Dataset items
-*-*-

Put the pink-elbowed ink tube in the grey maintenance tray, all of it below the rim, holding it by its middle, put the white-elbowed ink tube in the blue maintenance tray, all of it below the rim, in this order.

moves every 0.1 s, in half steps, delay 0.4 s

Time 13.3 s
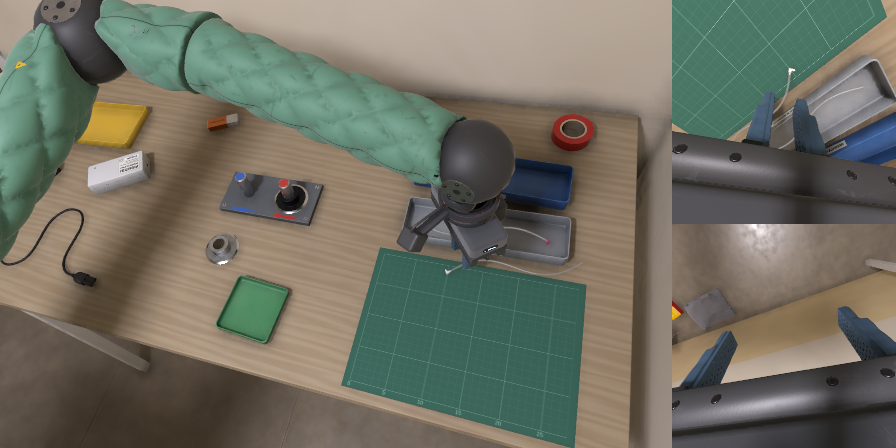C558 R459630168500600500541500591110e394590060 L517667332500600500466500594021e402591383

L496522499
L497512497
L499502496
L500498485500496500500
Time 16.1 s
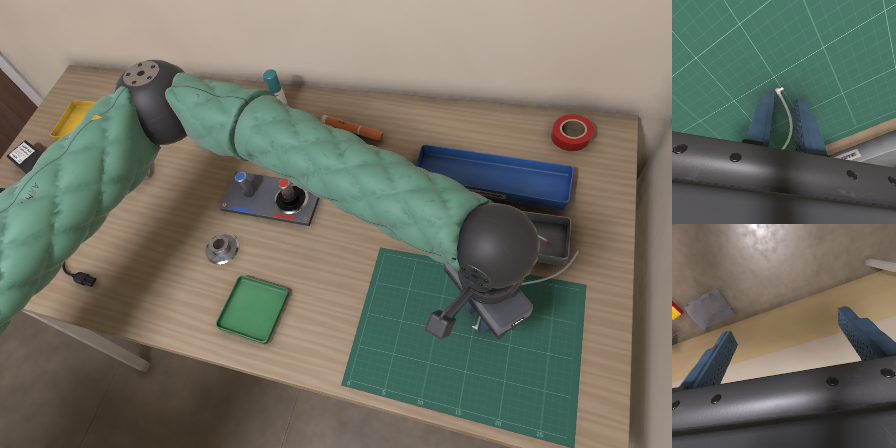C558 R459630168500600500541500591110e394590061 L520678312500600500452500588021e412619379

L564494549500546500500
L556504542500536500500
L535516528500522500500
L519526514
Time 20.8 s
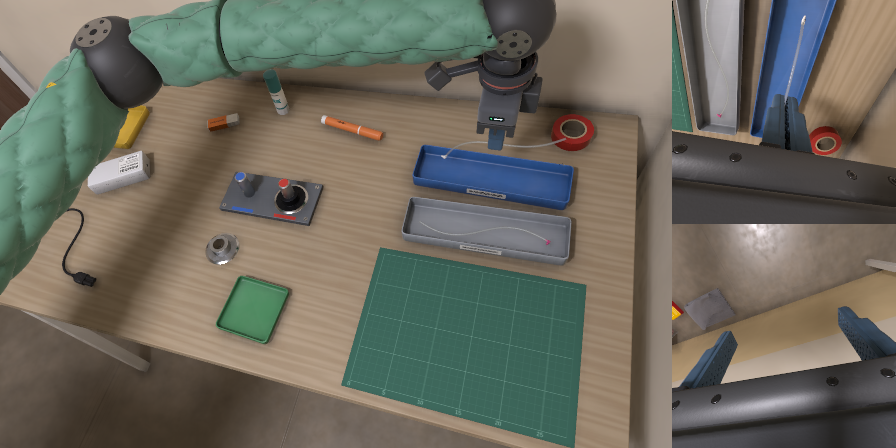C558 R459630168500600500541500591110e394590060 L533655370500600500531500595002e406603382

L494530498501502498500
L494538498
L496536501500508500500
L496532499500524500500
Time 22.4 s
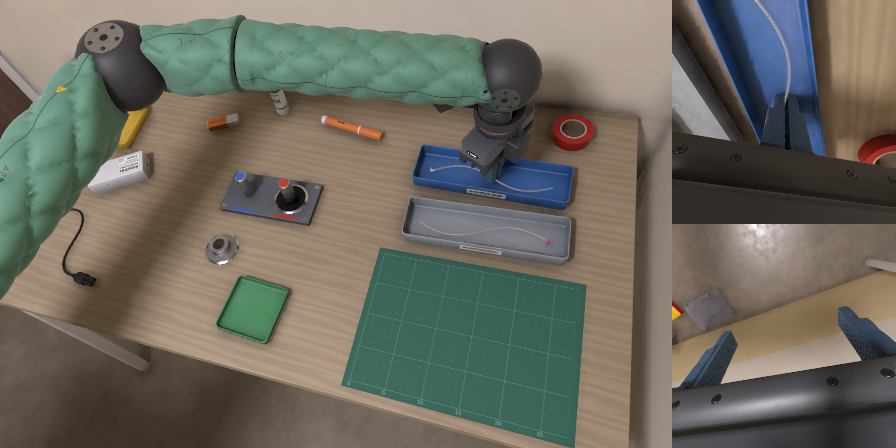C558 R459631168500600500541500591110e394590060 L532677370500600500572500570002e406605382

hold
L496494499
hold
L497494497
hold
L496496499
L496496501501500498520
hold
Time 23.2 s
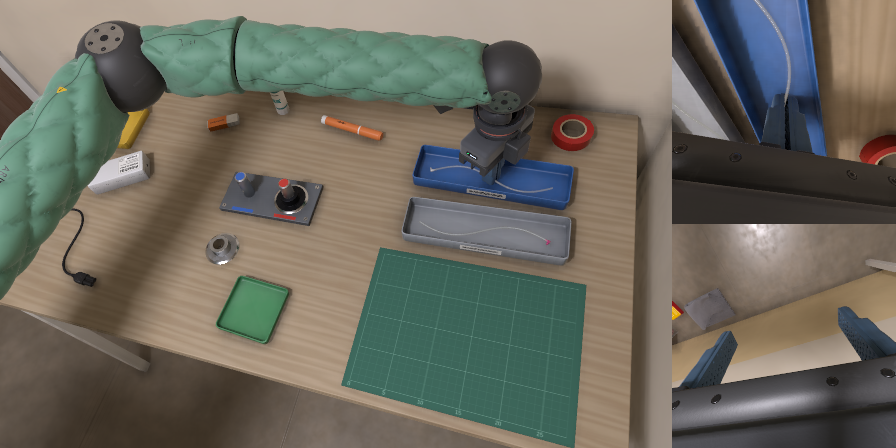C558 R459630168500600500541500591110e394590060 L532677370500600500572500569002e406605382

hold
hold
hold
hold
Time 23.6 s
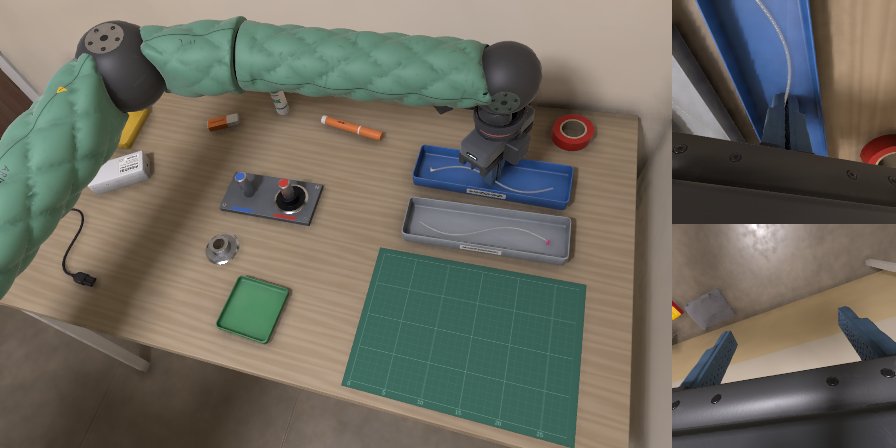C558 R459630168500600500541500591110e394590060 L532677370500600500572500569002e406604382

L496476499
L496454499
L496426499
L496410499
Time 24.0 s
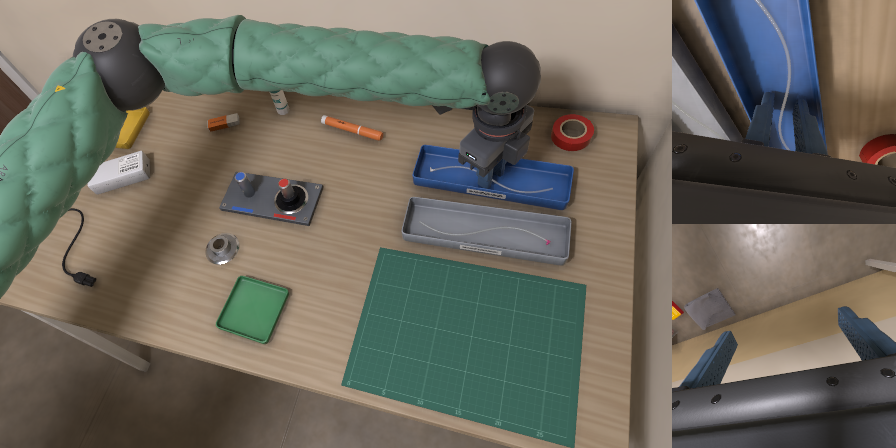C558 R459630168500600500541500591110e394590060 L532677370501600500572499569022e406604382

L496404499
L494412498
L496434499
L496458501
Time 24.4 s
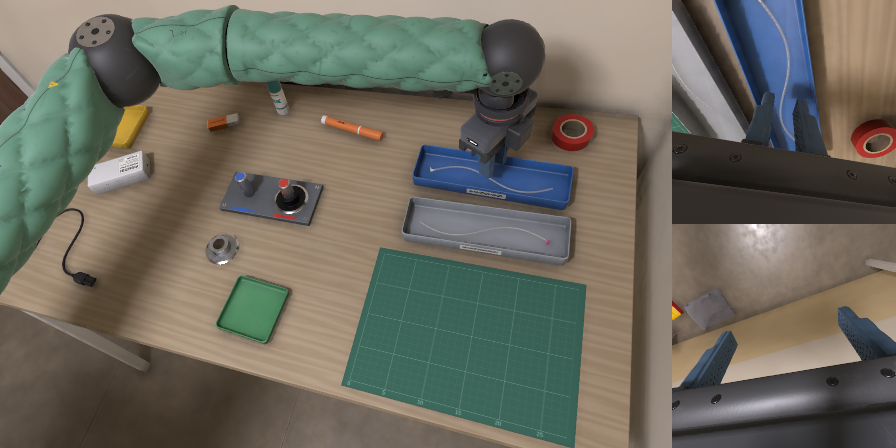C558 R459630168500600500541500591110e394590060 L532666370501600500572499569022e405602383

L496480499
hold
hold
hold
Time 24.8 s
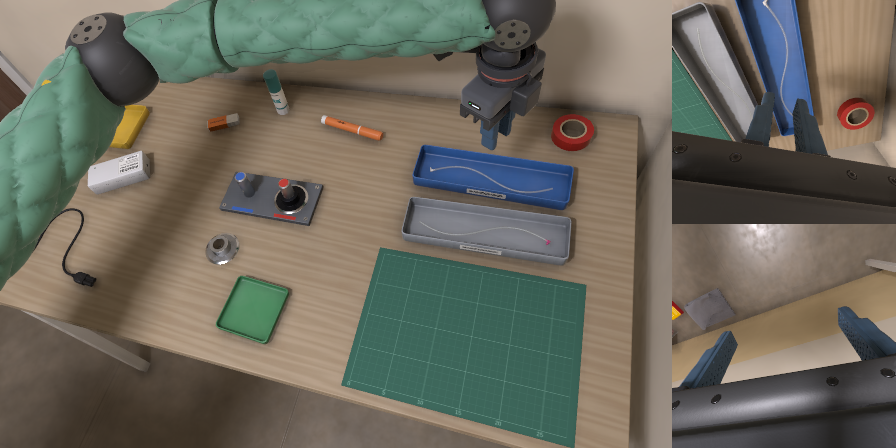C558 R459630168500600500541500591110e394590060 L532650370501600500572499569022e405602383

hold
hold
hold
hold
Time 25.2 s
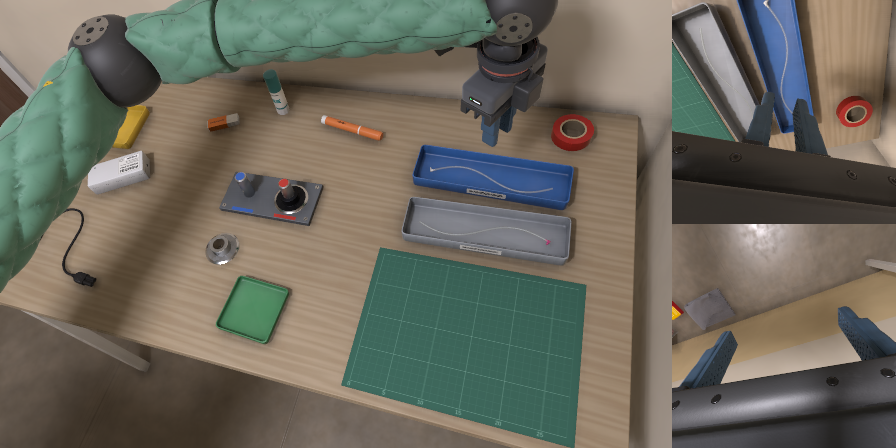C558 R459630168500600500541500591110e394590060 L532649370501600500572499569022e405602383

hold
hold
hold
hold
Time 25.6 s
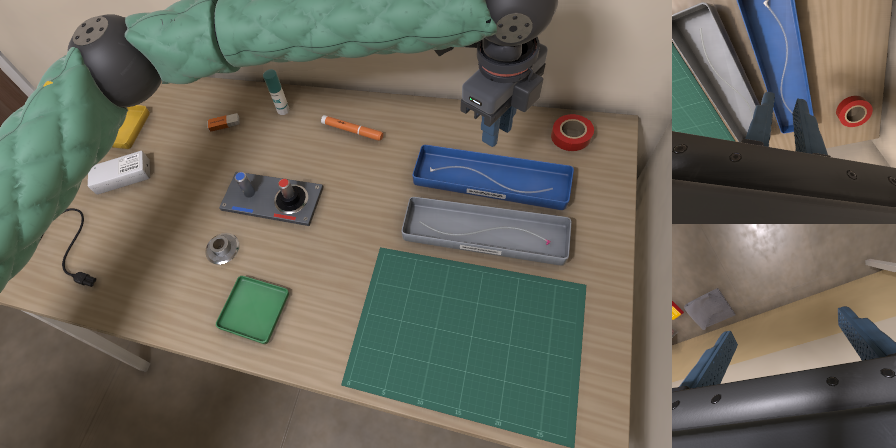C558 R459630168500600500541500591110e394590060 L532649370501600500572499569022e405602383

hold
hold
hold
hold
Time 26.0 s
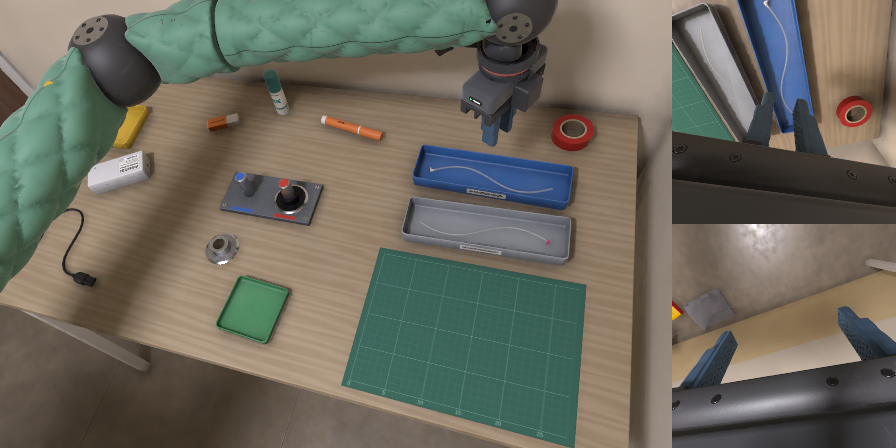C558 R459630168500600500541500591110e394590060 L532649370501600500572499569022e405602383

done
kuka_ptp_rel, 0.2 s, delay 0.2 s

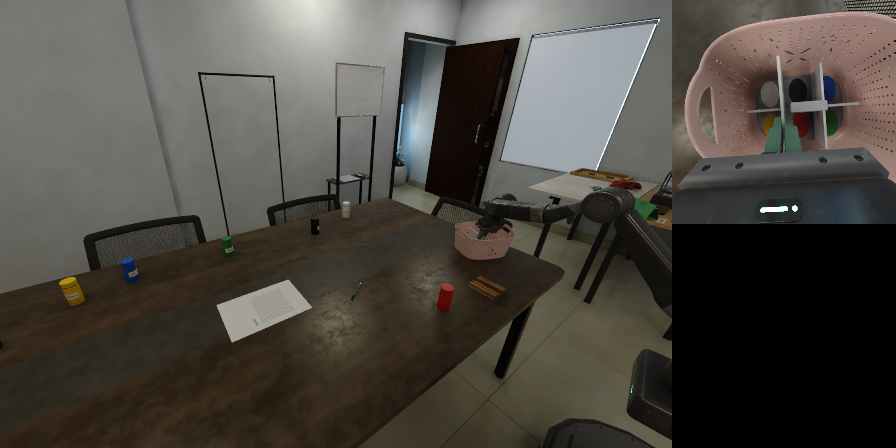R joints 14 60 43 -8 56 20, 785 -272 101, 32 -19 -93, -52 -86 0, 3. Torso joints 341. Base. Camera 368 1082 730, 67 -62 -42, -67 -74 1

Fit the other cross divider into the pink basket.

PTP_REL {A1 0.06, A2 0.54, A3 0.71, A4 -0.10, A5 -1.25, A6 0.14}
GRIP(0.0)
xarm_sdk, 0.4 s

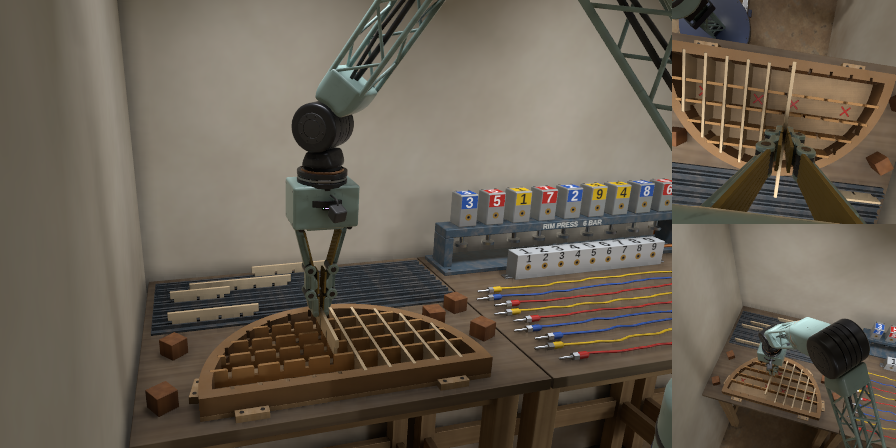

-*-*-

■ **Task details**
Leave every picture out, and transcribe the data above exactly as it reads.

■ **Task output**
Put the pink-elbowed ink tube in the grey maintenance tray, all of it below the rim, holding it by its middle, put the white-elbowed ink tube in the blue maintenance tray, all of it below the rim, in this order.

moves every 0.1 s, in half steps, delay 0.4 s

Time 13.3 s
C558 R459630168500600500541500591110e394590060 L517667332500600500466500594021e402591383

L496522499
L497512497
L499502496
L500498485500496500500
Time 16.1 s
C558 R459630168500600500541500591110e394590061 L520678312500600500452500588021e412619379

L564494549500546500500
L556504542500536500500
L535516528500522500500
L519526514
Time 20.8 s
C558 R459630168500600500541500591110e394590060 L533655370500600500531500595002e406603382

L494530498501502498500
L494538498
L496536501500508500500
L496532499500524500500
Time 22.4 s
C558 R459631168500600500541500591110e394590060 L532677370500600500572500570002e406605382

hold
L496494499
hold
L497494497
hold
L496496499
L496496501501500498520
hold
Time 23.2 s
C558 R459630168500600500541500591110e394590060 L532677370500600500572500569002e406605382

hold
hold
hold
hold
Time 23.6 s
C558 R459630168500600500541500591110e394590060 L532677370500600500572500569002e406604382

L496476499
L496454499
L496426499
L496410499
Time 24.0 s
C558 R459630168500600500541500591110e394590060 L532677370501600500572499569022e406604382

L496404499
L494412498
L496434499
L496458501
Time 24.4 s
C558 R459630168500600500541500591110e394590060 L532666370501600500572499569022e405602383

L496480499
hold
hold
hold
Time 24.8 s
C558 R459630168500600500541500591110e394590060 L532650370501600500572499569022e405602383

hold
hold
hold
hold
Time 25.2 s
C558 R459630168500600500541500591110e394590060 L532649370501600500572499569022e405602383

hold
hold
hold
hold
Time 25.6 s
C558 R459630168500600500541500591110e394590060 L532649370501600500572499569022e405602383

hold
hold
hold
hold
Time 26.0 s
C558 R459630168500600500541500591110e394590060 L532649370501600500572499569022e405602383

done
kuka_ptp_rel, 0.2 s, delay 0.2 s

R joints 14 60 43 -8 56 20, 785 -272 101, 32 -19 -93, -52 -86 0, 3. Torso joints 341. Base. Camera 368 1082 730, 67 -62 -42, -67 -74 1

Fit the other cross divider into the pink basket.

PTP_REL {A1 0.06, A2 0.54, A3 0.71, A4 -0.10, A5 -1.25, A6 0.14}
GRIP(0.0)
xarm_sdk, 0.4 s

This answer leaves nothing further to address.